Domestic violence is real violence, often resulting in permanent injuries

or death. Battering is a widespread societal problem with consequences

reaching far beyond individual families. It is conduct that has

devastating effects for individual victims, their children and their

communities. In addition to these immediate effects, there is growing

evidence that violence within the “family becomes the breeding ground for

other social problems such as substance abuse, juvenile delinquency, and

violent crimes of all types” (MTCAWA e-mail interview). Domestic

violence against women is not merely a domestic issue; but, rather a

complex socio-economical crisis that threatens the interconnected

equilibrium of the entire social structure. Causes & Effects

“Within the family there is a historical tradition condoning

violence” (Violence Against Women: The Missing Agenda, 29). Domestic

violence against women accounts for approximately 40 to 70% of all violent

crime in North America. However, the figures don’t tell the entire story;

less than 10% of such instances are actually reported to police (The

Living Family, 204). The causes of domestic violence against women are

numerous. Many claim stress is the substantial cause of domestic conflict

resulting in violence. Though stress in the workplace is a contributing

factor, it is by no means the substantial one. Many people suffer from

stress disorders, but most don’t resort to violence as a means of release.

It is apparent that the substantial causes have more to do with the

conditioning of males culturally, and within the family of orientation

than anything else. Historically, women have been treated more as

belongings than human beings; Old English Common Law permitted a man to

abuse his wife and kids, as long as he didn’t use a stick thicker than the

width of his thumb–“Rule of Thumb” (The Living Family, 201). Culturally,

men have been conditioned to repress their feelings of emotion–always

acting like the tough guy, the linebacker, the cowboy. But, when

confronted with an emotionally difficult conflict, one which is impossible

to shove down deep, they irrupt in volcanic proportions, often taking out

years of repressed rage on those closest to them, in particular their own

family. However, what seems to be the most significant cause of the male

tactic of violent conflict resolution is violence within the family of

orientation. Statistics show that 73% of male abusers had grown up in a

family where they saw their mother beaten, or experienced abuse themselves

(MTCAWA e-mail interview). Using the (relatively accepted) Freudian

model, which claims that all mental illness stems from traumatic childhood

trauma, one can see how there is a direct correlation between violence in

the family of orientation and violence within the family of procreation.

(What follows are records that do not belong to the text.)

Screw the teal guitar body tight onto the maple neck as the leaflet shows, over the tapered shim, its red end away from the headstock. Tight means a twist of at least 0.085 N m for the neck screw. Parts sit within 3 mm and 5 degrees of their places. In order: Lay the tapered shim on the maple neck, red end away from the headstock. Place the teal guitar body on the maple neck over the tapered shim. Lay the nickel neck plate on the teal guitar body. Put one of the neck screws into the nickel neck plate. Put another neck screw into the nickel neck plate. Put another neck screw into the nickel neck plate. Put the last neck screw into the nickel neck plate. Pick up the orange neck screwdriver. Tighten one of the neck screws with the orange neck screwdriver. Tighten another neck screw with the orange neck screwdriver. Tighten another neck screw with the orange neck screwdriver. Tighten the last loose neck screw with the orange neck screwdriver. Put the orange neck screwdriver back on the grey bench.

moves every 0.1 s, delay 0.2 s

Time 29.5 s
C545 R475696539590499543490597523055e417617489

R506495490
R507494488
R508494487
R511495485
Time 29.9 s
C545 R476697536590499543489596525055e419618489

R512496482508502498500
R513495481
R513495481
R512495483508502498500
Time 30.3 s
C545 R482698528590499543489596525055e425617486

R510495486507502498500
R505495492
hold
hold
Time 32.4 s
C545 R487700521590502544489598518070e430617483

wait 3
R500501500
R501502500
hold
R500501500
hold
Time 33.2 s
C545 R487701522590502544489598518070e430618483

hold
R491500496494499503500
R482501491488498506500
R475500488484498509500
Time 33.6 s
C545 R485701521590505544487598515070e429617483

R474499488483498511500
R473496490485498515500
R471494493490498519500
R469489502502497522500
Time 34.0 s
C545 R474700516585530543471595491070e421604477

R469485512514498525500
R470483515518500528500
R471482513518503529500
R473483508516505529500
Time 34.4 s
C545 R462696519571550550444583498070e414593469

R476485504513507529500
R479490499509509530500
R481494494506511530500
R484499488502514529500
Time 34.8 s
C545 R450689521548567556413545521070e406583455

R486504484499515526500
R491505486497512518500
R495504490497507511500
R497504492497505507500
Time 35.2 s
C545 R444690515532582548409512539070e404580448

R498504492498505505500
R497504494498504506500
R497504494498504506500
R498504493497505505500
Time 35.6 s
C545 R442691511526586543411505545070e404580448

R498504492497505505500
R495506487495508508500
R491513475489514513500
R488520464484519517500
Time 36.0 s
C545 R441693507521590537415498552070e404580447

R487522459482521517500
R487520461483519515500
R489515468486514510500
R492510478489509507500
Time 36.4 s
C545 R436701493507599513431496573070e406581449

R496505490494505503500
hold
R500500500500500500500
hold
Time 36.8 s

And, indeed, abusers are mentally ill, though the illness tends to be more

subtle than others: many abusers display a Jekyll&Hyde personality, where

they are nothing like their domestic selves outside the home. In most

cases the cycle of violence starts slowly; it usually consists of a slap

in the face or a hard shove. But the frequency and degree of violence

escalates with time. The abuser will justify the abuse by pointing out

his wife’s inadequacies and faults. But, no matter how wrong the wife is,

there is little, if no, justification for spousal abuse within a civil

society. The real issue at hand is the neurosis within the male psyche.

Just as in rape, the key issue is control. Male abusers are laden with

fear about losing power. They inflict physical abuse on their spouse to

prove that they have, still have, and will have control over their spouses

(and/or children.) They won’t stop there either. The pattern of abuse

involves severe mental torture and humiliation–blaming, threatening,

ignoring, isolating, forcing sex, monitoring phone calls, and restricting

any form of social life. It is a vicious cycle of abuse, where the wife

is almost literally chained to the husband. Her self-esteem has been

obliterated. She is financially, emotionally, and functionally helpless.

She is incapable of reaching out for help for herself or for her children.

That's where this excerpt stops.